From 6c162596b43157c8a4d6c7d88a7db9f45be95ef2 Mon Sep 17 00:00:00 2001
From: toim <desinformatsioon@gmail.com>
Date: Fri, 6 Feb 2026 15:03:55 +0200
Subject: [PATCH 2/3] Fix directory traversal vulnerability under Windows in
 Static middleware when default Echo filesytem is used (effectively
 `middleware.StaticConfig{Filesystem: nil}`)

---
 CHANGELOG.md                 |  9 ++++++-
 middleware/static.go         | 47 +++++++++++++++++++++++++++---------
 middleware/static_other.go   | 21 +++++++++++++---
 middleware/static_test.go    |  2 +-
 middleware/static_windows.go | 34 --------------------------
 5 files changed, 62 insertions(+), 51 deletions(-)

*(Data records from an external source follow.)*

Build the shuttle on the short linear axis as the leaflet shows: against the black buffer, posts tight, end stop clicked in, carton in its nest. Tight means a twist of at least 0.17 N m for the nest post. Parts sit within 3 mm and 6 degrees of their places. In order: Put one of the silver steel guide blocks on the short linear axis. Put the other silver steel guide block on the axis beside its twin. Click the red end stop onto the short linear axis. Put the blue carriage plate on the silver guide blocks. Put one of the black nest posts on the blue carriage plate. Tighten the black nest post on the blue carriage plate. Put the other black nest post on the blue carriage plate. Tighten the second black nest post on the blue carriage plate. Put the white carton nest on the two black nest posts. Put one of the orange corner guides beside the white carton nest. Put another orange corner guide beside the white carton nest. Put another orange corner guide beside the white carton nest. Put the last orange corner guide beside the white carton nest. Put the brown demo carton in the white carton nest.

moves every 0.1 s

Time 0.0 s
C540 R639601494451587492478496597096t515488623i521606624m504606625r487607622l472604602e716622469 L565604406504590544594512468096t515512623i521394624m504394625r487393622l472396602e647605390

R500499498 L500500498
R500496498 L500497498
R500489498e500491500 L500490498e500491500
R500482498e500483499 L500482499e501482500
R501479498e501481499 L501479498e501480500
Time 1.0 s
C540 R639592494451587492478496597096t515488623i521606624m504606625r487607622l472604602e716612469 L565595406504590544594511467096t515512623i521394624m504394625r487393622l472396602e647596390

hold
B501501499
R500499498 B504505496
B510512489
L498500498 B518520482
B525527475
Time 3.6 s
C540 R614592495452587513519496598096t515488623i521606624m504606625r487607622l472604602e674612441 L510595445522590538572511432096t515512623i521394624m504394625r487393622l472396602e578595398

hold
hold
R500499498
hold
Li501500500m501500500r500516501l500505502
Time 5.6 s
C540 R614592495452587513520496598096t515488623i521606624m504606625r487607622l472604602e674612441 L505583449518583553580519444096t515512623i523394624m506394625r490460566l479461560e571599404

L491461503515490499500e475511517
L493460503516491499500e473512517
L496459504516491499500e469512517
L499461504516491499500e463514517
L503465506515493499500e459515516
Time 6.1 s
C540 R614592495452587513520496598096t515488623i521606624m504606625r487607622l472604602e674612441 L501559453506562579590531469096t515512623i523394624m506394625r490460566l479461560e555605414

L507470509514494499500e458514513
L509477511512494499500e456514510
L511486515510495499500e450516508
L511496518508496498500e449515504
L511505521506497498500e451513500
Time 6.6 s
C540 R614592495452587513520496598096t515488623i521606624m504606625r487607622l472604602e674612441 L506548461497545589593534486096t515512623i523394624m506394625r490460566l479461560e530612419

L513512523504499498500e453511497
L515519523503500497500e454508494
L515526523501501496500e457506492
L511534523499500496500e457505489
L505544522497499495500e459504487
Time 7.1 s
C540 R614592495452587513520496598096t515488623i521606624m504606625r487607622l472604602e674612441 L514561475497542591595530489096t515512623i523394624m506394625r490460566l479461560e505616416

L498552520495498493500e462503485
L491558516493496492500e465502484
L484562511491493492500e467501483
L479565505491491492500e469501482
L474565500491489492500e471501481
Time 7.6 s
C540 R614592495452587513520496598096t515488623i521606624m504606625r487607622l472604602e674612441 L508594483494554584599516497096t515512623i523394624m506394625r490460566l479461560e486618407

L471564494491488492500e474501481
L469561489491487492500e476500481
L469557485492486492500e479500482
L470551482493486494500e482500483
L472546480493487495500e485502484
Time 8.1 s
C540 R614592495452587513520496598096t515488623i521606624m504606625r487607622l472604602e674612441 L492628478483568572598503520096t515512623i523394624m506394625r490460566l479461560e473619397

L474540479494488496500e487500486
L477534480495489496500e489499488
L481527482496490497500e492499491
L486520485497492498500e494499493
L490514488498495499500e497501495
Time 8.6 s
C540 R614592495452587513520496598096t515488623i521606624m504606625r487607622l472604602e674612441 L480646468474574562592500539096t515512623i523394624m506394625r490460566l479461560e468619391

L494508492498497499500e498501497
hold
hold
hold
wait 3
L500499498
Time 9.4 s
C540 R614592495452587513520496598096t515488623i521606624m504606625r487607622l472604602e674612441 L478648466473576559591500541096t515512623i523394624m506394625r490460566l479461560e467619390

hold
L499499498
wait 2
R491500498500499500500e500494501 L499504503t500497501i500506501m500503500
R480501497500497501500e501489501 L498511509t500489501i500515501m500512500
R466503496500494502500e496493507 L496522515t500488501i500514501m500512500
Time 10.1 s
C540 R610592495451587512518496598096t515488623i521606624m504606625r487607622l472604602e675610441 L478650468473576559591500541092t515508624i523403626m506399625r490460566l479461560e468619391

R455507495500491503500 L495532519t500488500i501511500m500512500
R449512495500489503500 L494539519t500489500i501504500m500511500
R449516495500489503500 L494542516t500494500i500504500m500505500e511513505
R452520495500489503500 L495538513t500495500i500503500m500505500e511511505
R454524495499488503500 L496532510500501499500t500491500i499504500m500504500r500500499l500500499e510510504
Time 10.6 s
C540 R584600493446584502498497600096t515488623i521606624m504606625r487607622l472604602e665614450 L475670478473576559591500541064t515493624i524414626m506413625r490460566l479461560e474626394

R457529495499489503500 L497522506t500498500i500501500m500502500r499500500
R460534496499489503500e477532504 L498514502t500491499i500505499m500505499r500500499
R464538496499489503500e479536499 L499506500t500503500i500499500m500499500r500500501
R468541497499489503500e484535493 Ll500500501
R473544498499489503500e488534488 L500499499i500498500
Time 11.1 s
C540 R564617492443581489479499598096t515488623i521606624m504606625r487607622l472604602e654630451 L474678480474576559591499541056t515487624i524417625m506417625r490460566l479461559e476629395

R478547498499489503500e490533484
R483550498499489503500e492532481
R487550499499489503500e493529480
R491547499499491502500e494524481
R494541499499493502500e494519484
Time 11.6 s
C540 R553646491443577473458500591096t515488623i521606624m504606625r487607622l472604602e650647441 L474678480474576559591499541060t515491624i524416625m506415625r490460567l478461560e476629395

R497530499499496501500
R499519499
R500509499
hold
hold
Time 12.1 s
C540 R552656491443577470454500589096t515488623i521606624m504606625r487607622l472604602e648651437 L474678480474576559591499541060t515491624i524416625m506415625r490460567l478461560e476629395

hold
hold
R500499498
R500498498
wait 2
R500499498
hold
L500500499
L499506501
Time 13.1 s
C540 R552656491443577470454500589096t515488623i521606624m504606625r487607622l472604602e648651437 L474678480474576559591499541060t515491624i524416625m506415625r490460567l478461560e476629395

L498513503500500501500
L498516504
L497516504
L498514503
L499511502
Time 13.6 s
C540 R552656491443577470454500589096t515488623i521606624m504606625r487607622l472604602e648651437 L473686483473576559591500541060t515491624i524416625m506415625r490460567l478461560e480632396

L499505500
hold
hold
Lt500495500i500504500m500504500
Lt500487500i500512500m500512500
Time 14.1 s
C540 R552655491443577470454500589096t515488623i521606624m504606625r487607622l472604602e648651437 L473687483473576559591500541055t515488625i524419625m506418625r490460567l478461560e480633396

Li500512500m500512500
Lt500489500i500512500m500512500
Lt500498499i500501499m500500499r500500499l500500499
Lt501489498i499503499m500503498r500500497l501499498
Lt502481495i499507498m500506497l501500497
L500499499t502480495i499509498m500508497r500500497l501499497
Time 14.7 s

 delete mode 100644 middleware/static_windows.go

diff --git a/CHANGELOG.md b/CHANGELOG.md
index 723e0b449..37d1adb66 100644
--- a/CHANGELOG.md
+++ b/CHANGELOG.md
@@ -4,7 +4,14 @@
 
 **Security**
 
-* Fix directory traversal vulnerability under Windows in Static middleware when default Echo filesytem is used (effectively `middleware.StaticConfig{Filesystem: nil}`).
+* Fix directory traversal vulnerability under Windows in Static middleware when default Echo filesystem is used. Reported by @shblue21.
+
+This applies to cases when:
+- Windows is used as OS
+- `middleware.StaticConfig.Filesystem` is `nil` (default)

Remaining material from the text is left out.